Sambucus CANADENSIS fruits come from Canada (Quebec)
Sambucus NIGRA fruits come from other varieties of elder cultivated in Europe.
CRANBERRY (Vaccinium macrocarpon)
Fruits in October | 20,000 pounds/acre
A perennial plant of the Ericaceae family, the cranberry grows naturally in peatlands. It is mainly cultivated in sandy soils containing more than 90% sand (only 10% of cranberry growing areas are in organic soils). Cranberries have become more popular over the past few years because their health benefits have been recognized. Since the beginning of the ’80s, numerous studies on cranberries and health have confirmed that one of the cranberry’s specific components, proanthocyanidins, has an anti-adhesive effect on bacteria.
The Central Quebec region has fertile grounds for cranberries cultivation. At this time, 80% of the Quebec cranberry production is grown there and two thirds of Quebec’s total production is processed in this region.
WILD BLUEBERRY (Vaccinium spp.)
Flowers in May | Bears fruit in August
The term “blueberry”, which first appeared in language in 1830, is simply derived from the word “blue”. Blueberries are native to North America while bilberries are native to Eurasia and the west coast of North America. Blueberries have been consumed by North American Indians for hundreds of years. They ate them raw or cooked, by making pemmican, conserved them in animal fat or dried them to eat them in winter.
In Quebec, wild blueberries are harvested in two types of territories; forests and blueberry fields that are mainly situated in the Saguenay-Lac-Saint-Jean region.

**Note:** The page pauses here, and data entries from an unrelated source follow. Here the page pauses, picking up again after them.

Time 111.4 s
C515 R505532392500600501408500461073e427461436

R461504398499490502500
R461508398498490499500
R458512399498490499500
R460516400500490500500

The great fire of 1870 which devastated two thirds of this region is at the origins of the propagation of blueberry plants. In the last decades, the discovery of the role that antioxidants play in human health has re-sparked research scientists’ interest in blueberries.
BLACK CURRANT (Ribes nigrum)
1.5 m high shrub | Flowers: end of May | Bears fruit: August | 4 kg of fruit/plant
The black currant is a perennial fruit bush with no thorns native to Europe and Northern Asia. In North America, it is sometimes naturalized on the edge of gardens. The bush is quite hardy and tolerates temperatures as low as –35oC. A black currant plantation can be productive for 20 years. Fruits have a diameter of 10–15 mm.

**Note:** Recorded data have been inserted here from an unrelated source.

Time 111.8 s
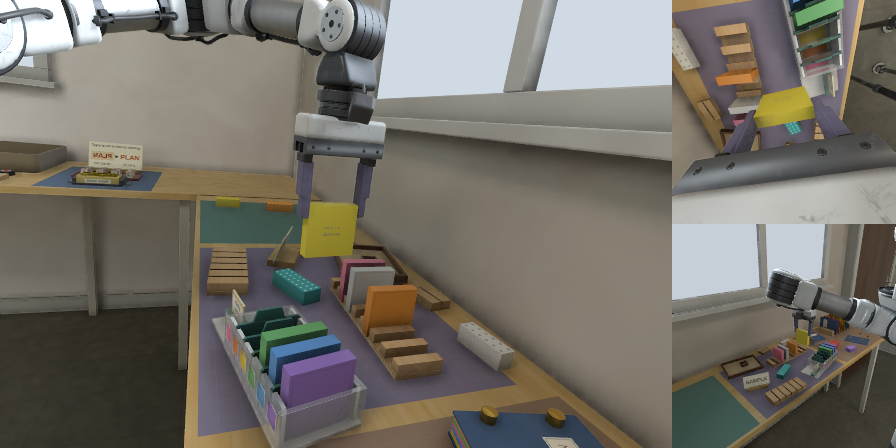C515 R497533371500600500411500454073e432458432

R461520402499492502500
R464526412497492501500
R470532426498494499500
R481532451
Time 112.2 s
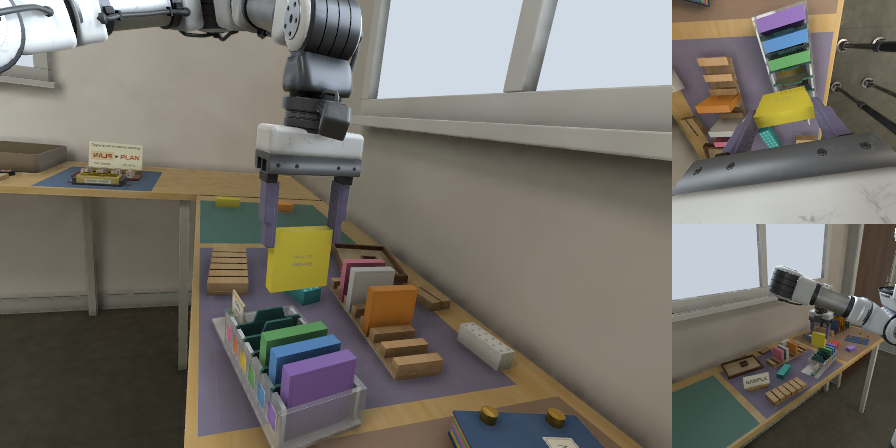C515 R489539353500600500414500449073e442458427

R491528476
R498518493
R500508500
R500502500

They are black and nutrient-dense, energizing and exceptionally rich in vitamin C. These berries are also rich in potassium, tannins, fibre and in pigments (anthocyanins), that have an antioxidant effect.
BLUE HONEYSUCKLE BERRY (Lonicera Caerulea sp)
1.5 - 2 m high shrub | Bears fruit in July | 4 kg of fruit/plant
In English, it is also called “haskap”, a Japanese term that means “long-life and good vision berry”. Blue honeysuckle berries are produced by an edible honeysuckle that is found in its wild state throughout the Northern Hemisphere. However, the varieties that are grown in Quebec are all new creations developed by research scientists at the University of Saskatchewan from lineage originating in Russia, Japan, and the Kourile islands north of the Land of the rising sun.
The oblong fruit is slightly sweet, often sour and its unique flavour is a marriage of black currant, blueberry and raspberry.
CHOKEBERRY (Aronia melanocarpa)
1 - 2 m high shrub | Flowers in May | Bears fruit in September | 2 kg of fruit/plant
Native of Quebec: Indigenous peoples of North America have been eating them for centuries for their medicinal properties. The fruits are the same size as black currants and its crown is bumpy, like that of Red Delicious apples, which is why the Germans call it the “apple berry”.
Chokeberries are rich in vitamin C, in folic acid and in antioxidants. The edible variety, Aronia melanocarpa, is black on the outside and red on the inside. Its flavour is often compared to that of the black currant and is astringent when the berry is eaten raw.